January 2, 2023
SF Gate

For New Year’s, an All-Embracing Resolution.

Quote.

When your mind and heart are truly open abundance will flow to you effortlessly and easily.

By Deepak Chopra, MD

New Year’s resolutions are hard to keep and usually fade away after a few weeks or even days. The reason isn’t hard to find. Habits are hard to break, and the pull of old habits is what a resolution is trying to break. But there’s a way around this obstacle, and it has to do with the nature of choice.

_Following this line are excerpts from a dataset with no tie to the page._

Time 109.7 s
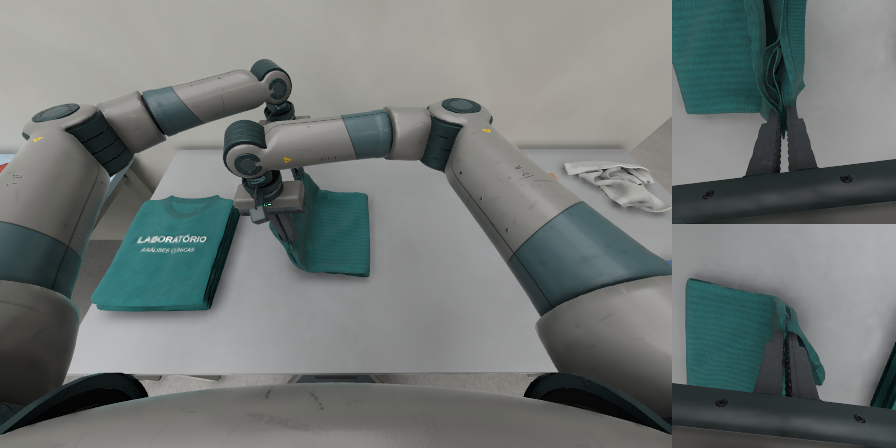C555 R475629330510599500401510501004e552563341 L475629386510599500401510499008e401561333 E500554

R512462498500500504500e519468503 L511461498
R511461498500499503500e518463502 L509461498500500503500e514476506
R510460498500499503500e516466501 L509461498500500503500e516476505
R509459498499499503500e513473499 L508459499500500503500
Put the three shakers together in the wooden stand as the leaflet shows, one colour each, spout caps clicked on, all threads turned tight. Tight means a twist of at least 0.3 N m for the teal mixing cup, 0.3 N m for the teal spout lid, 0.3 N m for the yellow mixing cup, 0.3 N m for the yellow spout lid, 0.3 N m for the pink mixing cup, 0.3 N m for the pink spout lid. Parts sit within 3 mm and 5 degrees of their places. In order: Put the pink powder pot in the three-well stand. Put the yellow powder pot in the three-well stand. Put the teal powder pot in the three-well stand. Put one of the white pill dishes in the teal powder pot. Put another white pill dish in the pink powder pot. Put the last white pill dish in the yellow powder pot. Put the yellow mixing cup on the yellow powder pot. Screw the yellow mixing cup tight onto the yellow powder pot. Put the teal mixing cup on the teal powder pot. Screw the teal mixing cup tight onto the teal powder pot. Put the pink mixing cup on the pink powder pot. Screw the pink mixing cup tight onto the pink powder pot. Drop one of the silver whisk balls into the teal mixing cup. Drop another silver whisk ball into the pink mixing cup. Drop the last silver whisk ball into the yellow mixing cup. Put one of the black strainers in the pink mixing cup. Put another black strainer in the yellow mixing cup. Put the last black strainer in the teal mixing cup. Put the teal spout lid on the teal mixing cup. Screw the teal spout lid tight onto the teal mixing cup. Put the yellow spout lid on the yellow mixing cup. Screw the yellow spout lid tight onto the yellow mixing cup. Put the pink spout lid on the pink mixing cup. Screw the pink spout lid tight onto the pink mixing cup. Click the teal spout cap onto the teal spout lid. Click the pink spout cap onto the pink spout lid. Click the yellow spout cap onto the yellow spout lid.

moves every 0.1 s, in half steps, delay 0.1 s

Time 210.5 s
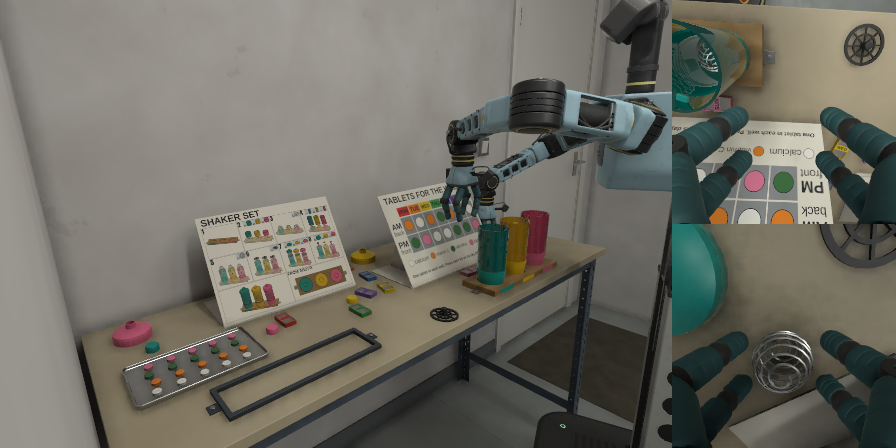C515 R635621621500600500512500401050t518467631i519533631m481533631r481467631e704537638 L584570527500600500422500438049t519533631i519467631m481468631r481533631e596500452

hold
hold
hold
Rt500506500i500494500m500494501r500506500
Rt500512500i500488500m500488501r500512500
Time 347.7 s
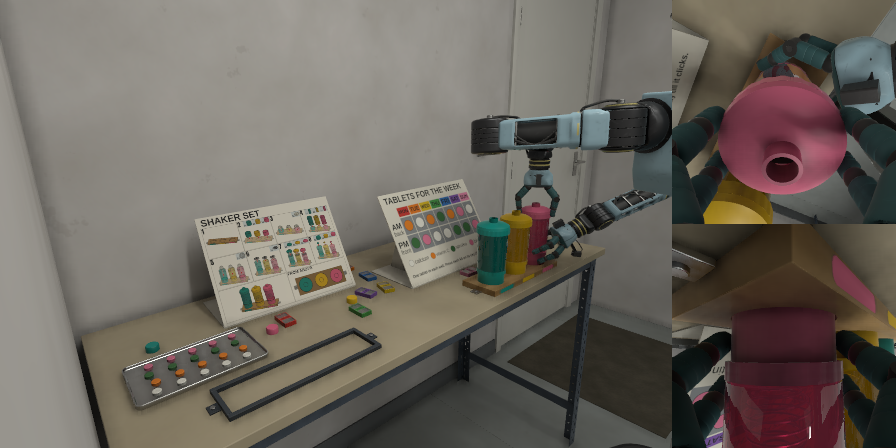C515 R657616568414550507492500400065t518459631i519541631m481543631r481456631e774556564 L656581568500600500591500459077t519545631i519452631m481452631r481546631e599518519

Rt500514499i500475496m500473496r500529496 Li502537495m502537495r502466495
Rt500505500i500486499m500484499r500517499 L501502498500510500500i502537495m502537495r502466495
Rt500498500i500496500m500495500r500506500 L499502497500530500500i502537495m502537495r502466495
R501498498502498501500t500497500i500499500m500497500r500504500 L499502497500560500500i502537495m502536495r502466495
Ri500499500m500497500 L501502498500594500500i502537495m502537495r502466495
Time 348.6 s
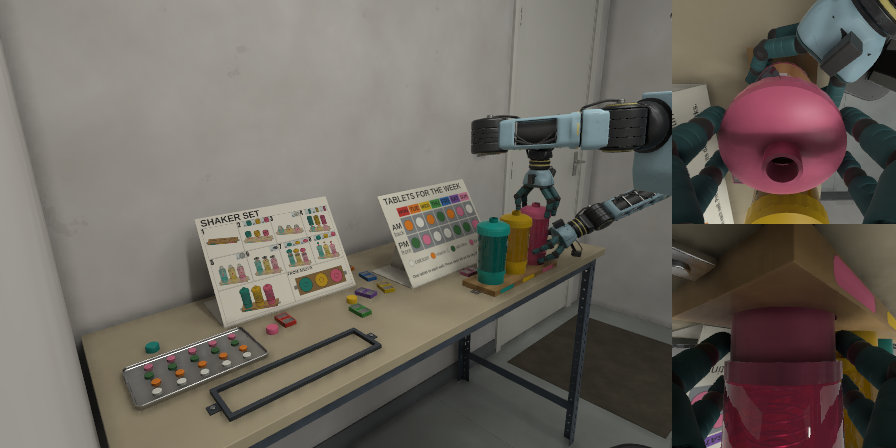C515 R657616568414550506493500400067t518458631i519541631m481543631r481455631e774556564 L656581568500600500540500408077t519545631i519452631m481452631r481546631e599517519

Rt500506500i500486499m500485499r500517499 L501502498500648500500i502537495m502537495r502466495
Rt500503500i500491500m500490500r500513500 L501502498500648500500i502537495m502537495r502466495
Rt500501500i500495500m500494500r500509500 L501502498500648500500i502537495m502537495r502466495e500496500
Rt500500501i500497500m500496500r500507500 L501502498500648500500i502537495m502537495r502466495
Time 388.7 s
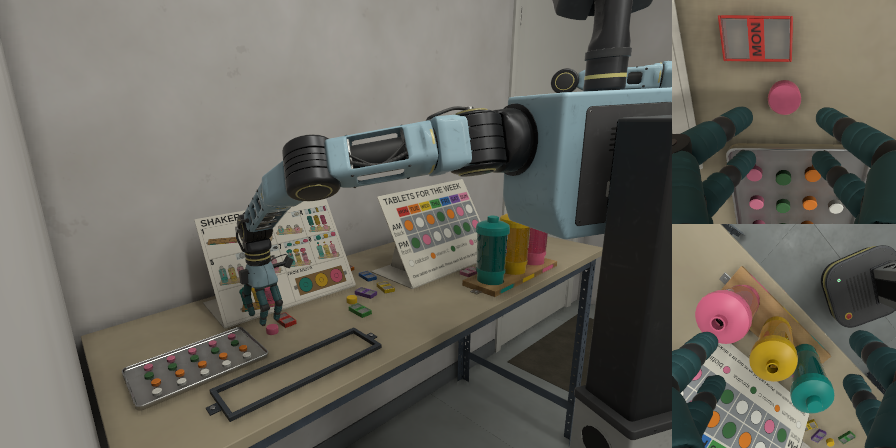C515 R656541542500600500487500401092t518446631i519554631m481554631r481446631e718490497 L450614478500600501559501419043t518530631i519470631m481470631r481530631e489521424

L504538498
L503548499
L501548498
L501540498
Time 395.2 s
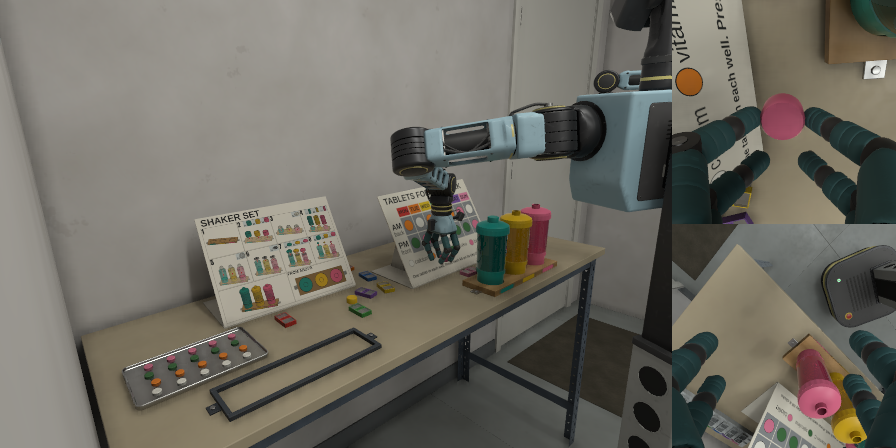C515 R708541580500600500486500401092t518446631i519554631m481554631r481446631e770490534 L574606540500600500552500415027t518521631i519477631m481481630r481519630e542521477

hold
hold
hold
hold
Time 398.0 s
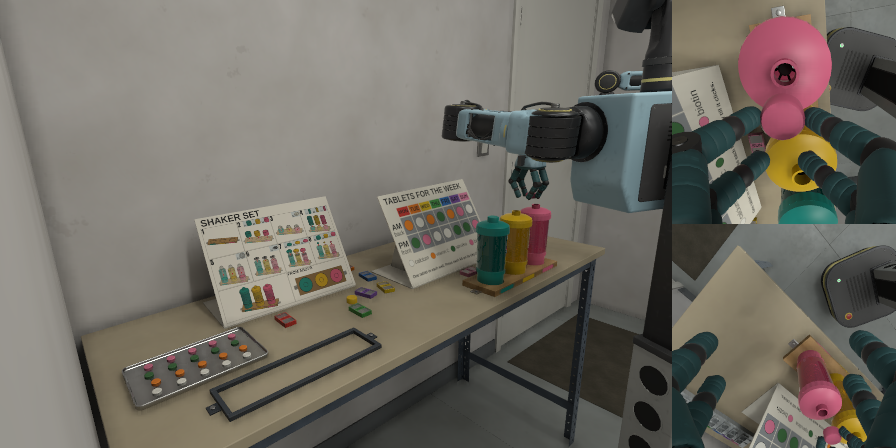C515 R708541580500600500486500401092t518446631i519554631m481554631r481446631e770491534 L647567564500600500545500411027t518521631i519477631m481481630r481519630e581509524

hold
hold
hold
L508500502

Every day we all make choices, big and small, and they change all the time. But surrounding these daily choices are decisions we’ve made about our lifestyle that play the major role in our well-being, and especially our health.

There’s enough information available to indicate what kinds of choices are positive—no one needs to be told about a healthy diet, exercise, and avoidance of toxins like alcohol and tobacco. Yet making piecemeal choices ranks with New Year’s resolutions for noncompliance. This is a case where a single, all-embracing choice actually works out better.

This all-embracing choice involves asking one crucial question, “What is the absolute best lifestyle?” The answer can be life-changing.

The reason that lifestyle recommendations are doled out a bit of information at a time is that we assume no one has found the best lifestyle as a whole. The statistics about the American lifestyle rise and fall, but statistics fail to reveal that modern secular society has some dominant trends that work against true, lasting well-being. These trends include the following—it’s a long list:

  • Ever-increasing stress
  • Faster and fast pace of living
  • A deluge of distractions including the Internet, social media and games
  • Increasing rates of ageing and dementia
  • Rampant consumerism and the debt this brings
  • Several decades of stagnant wages for the middle class
  • The collapse of major safety nets like pension funds
  • Uncontrolled rates of obesity
  • An epidemic of anxiety and depression
  • Global problems such as climate change, the COVID pandemic, and refugeeism
  • Collapse of trust in public institutions and politics
  • Runaway disparity between rich and poor

These challenges are persistent. You hear about them every day or actually experience them. They are inescapable, and the individual is basically powerless to solve them. Any single issue on this list is enough to overwhelm your life if you get too close to it. Dealing with malaria in Africa, opiate addiction in the Rust Belt, suicide among veterans, or the looming prospect of Alzheimer’s in an ageing population—take any one of these problems, and you can devote every waking hour to it.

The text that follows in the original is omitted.